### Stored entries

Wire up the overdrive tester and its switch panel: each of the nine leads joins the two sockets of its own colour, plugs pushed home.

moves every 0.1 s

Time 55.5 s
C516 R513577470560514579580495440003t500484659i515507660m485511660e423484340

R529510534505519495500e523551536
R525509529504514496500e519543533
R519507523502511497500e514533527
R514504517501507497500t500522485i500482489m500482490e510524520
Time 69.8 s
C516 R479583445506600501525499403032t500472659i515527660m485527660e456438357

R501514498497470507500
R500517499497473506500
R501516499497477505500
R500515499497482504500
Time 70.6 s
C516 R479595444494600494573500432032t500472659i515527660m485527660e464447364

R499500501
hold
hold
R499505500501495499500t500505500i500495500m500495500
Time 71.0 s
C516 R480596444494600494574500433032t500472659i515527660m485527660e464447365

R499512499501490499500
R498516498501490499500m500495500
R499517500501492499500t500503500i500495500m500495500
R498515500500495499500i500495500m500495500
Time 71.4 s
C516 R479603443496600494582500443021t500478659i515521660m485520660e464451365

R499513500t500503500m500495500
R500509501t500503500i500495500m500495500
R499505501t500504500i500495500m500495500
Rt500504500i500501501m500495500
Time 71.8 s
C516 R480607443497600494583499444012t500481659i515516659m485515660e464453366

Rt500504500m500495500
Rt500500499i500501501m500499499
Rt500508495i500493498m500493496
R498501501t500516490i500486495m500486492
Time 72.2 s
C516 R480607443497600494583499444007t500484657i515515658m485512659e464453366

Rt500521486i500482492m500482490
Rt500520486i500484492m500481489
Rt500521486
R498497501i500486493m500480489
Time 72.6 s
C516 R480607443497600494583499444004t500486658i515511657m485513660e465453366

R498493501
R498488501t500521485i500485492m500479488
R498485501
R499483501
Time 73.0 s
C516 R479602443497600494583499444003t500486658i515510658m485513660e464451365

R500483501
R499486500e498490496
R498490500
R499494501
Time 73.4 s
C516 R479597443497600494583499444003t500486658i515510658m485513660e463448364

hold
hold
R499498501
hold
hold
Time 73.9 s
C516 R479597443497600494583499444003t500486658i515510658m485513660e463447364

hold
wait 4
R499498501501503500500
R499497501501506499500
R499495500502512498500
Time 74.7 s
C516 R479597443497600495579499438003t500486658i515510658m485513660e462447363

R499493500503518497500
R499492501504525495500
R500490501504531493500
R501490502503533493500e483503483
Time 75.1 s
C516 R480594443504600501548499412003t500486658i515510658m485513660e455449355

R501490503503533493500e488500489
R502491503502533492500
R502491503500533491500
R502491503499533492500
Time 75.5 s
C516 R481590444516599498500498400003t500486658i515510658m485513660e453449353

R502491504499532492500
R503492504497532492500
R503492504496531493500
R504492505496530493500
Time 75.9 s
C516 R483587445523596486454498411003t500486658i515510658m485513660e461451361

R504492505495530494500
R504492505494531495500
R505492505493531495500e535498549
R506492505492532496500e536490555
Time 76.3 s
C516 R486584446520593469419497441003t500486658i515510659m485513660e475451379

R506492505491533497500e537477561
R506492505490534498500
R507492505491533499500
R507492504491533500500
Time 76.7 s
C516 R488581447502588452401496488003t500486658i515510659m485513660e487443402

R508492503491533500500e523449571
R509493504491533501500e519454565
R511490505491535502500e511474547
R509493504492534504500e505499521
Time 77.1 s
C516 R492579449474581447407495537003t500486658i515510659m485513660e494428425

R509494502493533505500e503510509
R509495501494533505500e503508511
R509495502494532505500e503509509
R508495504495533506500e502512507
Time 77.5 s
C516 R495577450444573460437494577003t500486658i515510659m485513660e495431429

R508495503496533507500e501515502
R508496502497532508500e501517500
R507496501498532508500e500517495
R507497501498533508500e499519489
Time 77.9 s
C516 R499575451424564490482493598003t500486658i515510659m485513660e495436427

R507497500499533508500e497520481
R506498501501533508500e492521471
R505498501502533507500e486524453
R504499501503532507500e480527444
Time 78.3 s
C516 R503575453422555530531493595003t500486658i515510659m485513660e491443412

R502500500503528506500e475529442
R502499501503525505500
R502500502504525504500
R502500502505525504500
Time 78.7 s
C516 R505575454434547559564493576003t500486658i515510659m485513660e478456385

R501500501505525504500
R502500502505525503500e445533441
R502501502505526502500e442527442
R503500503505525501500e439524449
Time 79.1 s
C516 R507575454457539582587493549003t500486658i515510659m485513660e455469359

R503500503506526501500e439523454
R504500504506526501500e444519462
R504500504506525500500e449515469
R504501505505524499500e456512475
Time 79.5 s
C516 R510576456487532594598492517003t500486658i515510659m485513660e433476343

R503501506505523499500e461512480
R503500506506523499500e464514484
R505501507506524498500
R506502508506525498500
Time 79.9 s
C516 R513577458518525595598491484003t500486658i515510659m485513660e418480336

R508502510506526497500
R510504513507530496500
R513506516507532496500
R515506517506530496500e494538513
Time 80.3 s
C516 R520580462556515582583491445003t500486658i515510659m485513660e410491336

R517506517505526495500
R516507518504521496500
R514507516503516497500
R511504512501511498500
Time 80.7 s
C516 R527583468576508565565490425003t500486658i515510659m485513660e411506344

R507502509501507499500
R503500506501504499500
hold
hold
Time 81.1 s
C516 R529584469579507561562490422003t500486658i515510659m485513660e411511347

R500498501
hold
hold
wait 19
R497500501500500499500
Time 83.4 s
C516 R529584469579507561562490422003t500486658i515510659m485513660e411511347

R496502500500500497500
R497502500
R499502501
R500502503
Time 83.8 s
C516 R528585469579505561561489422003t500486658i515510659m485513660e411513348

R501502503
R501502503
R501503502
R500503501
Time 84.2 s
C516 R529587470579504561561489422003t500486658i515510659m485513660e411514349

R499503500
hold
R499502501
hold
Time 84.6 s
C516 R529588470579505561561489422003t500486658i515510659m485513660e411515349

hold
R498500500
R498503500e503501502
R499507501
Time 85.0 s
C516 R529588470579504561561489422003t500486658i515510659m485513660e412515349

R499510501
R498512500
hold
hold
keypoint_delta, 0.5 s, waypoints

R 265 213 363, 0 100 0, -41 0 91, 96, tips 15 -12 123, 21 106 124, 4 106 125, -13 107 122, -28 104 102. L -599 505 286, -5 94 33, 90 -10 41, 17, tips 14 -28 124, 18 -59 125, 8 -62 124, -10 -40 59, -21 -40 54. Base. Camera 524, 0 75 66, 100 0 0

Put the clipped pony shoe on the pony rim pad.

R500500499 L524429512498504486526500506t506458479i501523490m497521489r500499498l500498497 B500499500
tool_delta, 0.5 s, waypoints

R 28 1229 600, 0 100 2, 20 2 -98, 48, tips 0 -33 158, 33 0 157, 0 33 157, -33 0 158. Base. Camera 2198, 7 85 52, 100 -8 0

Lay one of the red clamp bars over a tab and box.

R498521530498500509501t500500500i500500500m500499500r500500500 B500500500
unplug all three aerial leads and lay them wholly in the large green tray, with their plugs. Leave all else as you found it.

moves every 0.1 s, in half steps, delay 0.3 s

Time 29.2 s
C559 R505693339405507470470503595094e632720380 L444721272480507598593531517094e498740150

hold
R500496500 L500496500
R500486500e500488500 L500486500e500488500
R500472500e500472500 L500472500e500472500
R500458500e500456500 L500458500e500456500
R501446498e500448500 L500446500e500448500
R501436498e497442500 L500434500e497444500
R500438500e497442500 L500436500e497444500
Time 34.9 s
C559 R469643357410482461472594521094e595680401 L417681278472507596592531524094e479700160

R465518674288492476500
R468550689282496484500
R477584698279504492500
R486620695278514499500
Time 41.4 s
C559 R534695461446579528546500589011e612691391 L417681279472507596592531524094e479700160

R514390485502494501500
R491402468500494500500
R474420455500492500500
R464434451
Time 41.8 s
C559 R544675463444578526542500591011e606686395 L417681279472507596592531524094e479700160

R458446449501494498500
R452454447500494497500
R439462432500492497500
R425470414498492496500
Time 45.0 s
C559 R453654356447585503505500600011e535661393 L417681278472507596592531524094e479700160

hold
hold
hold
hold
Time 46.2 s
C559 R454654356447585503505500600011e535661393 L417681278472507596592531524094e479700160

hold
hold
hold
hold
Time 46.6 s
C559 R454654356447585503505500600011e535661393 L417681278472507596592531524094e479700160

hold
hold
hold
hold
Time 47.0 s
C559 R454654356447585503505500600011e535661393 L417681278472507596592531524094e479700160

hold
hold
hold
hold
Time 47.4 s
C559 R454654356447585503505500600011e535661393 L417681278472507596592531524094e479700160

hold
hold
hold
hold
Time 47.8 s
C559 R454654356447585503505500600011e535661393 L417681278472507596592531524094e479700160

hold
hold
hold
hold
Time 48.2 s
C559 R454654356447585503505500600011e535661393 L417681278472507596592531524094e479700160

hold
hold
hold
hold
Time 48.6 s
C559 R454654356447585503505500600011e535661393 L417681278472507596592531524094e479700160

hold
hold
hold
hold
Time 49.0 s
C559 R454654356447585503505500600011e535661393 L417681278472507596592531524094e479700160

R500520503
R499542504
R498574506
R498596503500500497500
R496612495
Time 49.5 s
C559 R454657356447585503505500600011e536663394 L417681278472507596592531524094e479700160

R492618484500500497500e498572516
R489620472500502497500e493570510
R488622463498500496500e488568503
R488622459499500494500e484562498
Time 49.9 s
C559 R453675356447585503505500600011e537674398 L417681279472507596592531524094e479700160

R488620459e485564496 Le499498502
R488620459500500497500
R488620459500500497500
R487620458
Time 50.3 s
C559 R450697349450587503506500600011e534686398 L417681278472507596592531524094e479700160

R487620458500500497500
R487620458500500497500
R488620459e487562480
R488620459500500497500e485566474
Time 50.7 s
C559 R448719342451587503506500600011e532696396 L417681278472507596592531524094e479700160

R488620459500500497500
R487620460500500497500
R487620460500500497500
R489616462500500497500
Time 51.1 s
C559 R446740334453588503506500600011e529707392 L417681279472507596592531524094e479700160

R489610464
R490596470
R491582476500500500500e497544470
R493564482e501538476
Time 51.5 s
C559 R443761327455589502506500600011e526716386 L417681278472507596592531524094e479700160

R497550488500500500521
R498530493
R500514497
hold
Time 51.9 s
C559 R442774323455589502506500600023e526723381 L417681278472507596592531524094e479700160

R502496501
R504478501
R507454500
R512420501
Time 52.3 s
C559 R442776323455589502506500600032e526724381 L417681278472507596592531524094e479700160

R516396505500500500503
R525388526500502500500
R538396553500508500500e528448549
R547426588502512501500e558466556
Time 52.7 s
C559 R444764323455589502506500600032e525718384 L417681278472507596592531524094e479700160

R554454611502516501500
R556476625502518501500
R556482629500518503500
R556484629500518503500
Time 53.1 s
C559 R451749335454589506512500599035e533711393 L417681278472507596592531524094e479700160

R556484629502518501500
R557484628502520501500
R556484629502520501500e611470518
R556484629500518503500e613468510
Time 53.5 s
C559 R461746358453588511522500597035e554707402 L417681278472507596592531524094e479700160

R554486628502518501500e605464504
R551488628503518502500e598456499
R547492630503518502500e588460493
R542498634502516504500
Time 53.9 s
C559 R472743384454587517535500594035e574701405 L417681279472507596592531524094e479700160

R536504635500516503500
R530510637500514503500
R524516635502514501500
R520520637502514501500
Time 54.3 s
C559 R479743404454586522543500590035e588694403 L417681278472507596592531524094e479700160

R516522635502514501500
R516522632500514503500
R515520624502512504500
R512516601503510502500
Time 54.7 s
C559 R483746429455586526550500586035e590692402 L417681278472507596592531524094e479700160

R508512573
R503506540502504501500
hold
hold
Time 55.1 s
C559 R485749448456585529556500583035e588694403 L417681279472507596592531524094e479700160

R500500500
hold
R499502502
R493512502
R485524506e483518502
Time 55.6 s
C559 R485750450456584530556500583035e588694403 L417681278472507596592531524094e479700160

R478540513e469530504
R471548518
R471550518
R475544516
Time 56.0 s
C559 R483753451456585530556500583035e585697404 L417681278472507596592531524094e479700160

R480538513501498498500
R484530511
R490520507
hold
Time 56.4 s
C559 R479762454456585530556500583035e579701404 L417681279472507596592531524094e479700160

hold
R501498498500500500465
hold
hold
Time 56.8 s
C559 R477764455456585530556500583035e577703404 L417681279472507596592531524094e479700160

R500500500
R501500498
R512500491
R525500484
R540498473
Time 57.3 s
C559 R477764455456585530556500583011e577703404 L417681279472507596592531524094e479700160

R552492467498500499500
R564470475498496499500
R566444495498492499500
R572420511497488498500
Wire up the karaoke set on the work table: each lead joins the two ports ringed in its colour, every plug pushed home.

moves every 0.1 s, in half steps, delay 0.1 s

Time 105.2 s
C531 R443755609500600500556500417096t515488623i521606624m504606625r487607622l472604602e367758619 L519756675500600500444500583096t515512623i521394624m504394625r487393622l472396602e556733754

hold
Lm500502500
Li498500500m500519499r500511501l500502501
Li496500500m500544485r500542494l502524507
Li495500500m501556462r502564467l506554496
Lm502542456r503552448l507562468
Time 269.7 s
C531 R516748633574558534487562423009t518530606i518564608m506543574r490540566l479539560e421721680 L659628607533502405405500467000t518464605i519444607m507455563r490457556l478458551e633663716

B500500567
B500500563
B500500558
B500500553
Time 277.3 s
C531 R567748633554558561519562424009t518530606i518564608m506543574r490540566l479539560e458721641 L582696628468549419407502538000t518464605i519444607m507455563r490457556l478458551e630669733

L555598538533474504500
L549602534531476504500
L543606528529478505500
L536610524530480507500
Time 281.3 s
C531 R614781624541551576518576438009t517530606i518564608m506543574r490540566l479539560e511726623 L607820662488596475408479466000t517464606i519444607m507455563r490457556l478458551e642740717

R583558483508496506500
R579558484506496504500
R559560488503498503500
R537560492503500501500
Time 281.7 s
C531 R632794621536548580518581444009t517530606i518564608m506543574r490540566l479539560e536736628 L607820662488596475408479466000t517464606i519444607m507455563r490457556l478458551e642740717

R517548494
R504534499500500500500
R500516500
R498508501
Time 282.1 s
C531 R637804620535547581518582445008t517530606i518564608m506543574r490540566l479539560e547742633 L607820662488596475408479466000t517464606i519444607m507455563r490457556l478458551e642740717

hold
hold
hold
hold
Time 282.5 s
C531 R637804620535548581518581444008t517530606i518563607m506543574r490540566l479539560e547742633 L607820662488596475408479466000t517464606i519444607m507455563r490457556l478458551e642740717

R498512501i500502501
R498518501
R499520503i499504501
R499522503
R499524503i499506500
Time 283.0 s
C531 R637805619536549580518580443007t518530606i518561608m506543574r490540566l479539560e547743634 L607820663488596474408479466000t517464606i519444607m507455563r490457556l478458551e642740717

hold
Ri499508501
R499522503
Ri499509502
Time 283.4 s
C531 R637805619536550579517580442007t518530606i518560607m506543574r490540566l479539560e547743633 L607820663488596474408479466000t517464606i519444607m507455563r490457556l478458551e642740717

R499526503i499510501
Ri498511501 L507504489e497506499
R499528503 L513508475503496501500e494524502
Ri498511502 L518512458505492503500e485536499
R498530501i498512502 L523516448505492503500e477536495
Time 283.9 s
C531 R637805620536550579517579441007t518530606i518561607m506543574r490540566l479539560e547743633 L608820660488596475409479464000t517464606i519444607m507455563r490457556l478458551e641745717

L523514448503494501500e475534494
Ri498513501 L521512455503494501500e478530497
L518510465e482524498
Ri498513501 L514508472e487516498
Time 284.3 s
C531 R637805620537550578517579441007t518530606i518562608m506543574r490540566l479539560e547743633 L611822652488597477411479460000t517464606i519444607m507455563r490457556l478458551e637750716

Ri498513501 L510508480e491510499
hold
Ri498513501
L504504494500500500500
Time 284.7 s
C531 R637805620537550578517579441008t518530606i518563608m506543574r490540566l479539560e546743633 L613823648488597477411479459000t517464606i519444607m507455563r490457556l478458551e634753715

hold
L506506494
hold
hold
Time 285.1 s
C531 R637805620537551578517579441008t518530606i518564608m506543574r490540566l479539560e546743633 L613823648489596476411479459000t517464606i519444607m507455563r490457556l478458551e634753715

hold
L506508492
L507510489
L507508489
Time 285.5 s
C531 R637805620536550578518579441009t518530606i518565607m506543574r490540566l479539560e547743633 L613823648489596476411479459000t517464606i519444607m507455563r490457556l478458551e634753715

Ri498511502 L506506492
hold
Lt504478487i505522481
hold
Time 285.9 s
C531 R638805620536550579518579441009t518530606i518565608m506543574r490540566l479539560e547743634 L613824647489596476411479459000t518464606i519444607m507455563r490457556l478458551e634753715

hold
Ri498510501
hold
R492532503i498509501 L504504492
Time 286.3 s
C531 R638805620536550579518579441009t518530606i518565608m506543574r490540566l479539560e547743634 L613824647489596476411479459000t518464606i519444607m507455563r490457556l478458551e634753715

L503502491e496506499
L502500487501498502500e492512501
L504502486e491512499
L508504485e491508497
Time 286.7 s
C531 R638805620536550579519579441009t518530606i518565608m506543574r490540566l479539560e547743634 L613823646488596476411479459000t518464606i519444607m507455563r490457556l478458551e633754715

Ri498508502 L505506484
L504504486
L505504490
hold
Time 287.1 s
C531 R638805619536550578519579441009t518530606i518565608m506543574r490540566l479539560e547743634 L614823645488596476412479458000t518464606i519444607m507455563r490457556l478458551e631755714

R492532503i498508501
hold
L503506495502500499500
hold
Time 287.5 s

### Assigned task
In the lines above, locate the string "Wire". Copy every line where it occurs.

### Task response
Wire up the overdrive tester and its switch panel: each of the nine leads joins the two sockets of its own colour, plugs pushed home.
Wire up the karaoke set on the work table: each lead joins the two ports ringed in its colour, every plug pushed home.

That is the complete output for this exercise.